The first thing that pops into most people’s minds when they hear the word “pickle” is a pickled cucumber (often seasoned with dill). And that’s fine! There’s a reason that particular fruit/vegetable has risen to the top of the pickle pile. Pickled cucumbers are easy to make and fun to snack on.
Next on the list are usually other pickled vegetables: carrots, cauliflower, peppers, even whole garlic cloves. These brined and crunchy treats are both good tasting and good for you. The good tasting part comes from whatever you add to the pickling process for your end result (this author prefers a little bit of spicy heat), and the good for you part comes from the fermentation process that occurs when something is pickled. (More on that below.)
There are some other options for things to pickle, especially when we think about celebrating National Pickle Day, which takes place every Nov. 14. Think outside the box! Or the jar, as it were.
Although they’re currently out of season, strawberries are a fun fruit to pickle. They’re good for salads and cocktails once they’re preserved this way. Another one to think about for next year is watermelon rind – yes, the rind, after you peel off the tough green skin. Pickle the white part of the rind for a snack throughout the year.
Pickled onions are often used on sandwiches and salads, so why not make some yourself? Red onions specifically add a bold pop of color to your dishes and the pickled version of this veggie tends to be a lot more mellow than its raw counterpart.

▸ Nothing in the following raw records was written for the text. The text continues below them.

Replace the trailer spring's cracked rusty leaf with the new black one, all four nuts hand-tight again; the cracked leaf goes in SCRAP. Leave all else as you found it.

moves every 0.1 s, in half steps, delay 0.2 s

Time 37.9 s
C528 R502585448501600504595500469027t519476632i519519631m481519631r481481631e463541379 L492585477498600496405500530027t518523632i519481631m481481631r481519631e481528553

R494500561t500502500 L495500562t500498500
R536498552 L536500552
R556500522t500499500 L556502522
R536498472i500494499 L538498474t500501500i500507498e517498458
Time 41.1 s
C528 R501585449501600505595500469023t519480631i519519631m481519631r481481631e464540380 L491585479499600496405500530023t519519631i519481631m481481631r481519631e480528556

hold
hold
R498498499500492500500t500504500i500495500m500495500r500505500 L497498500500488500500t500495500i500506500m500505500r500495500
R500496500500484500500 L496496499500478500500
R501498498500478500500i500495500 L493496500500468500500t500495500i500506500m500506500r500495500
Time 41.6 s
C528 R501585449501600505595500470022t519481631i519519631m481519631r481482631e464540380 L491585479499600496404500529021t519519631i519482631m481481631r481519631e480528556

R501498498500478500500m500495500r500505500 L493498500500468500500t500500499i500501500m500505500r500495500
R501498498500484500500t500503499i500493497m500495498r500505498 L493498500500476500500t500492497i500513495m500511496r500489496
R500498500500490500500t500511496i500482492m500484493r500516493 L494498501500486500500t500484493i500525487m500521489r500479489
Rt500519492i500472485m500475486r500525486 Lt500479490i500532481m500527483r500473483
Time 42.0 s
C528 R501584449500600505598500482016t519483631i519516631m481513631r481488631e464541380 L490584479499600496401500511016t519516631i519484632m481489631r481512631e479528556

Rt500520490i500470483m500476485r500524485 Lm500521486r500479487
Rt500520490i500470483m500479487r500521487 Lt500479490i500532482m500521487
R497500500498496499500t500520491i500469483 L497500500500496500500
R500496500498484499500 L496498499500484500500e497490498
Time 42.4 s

Red tomatoes are for sauces, but green tomatoes can be for more than frying! The Food Network offers up a scrumptious and spicy option for pickled green tomatoes – check it out here.
On the non-produce side of pickled things are pickled eggs, one of my brother’s favorite treats. I have seen this man eat entire 12-ounce jars of quail eggs and a dozen chicken eggs in one sitting. That’s probably too much for most of our readers, but preserved properly and enjoyed in normal portions, “pickled eggs are healthy,” said the FoodXP, an online hub for food enthusiasts. “They are rich in protein, have low-fat content and are low in calories as well. They also provide antioxidants, healthy fats, vitamin A, vitamin D, etc. They help in maintaining your gut health as they contain probiotics due to pickling. Pickled eggs also help inefficient digestion and improve your immune system.”
Which leads me back to the benefits of pickling. The health benefits are derived from the live microbes that thrive in fermenting foods which are probiotics. Probiotics are a mixture of live bacteria and/or yeast that lives in your body. They are good bacteria that help keep you healthy.
“In addition to helping food last longer, fermentation also enhances the taste of foods, giving them added complexity. Plus, the fermentation process works other forms of magic on foods, changing them and adding nutrients,” according to research from Harvard Medical School. “For example, by eating fermented vegetables, vegetarians can get vitamin B12, which otherwise isn’t present in plant foods,” said Dr. David S. Ludwig, a professor of nutrition at the Harvard T.H. Chan School of Public Health.
Consider pickling the last of your produce as the harvest season winds down – or purchasing some from your local co-op or farmers market. Pickled foods will provide an exciting little bite of flavor through the cold winter months.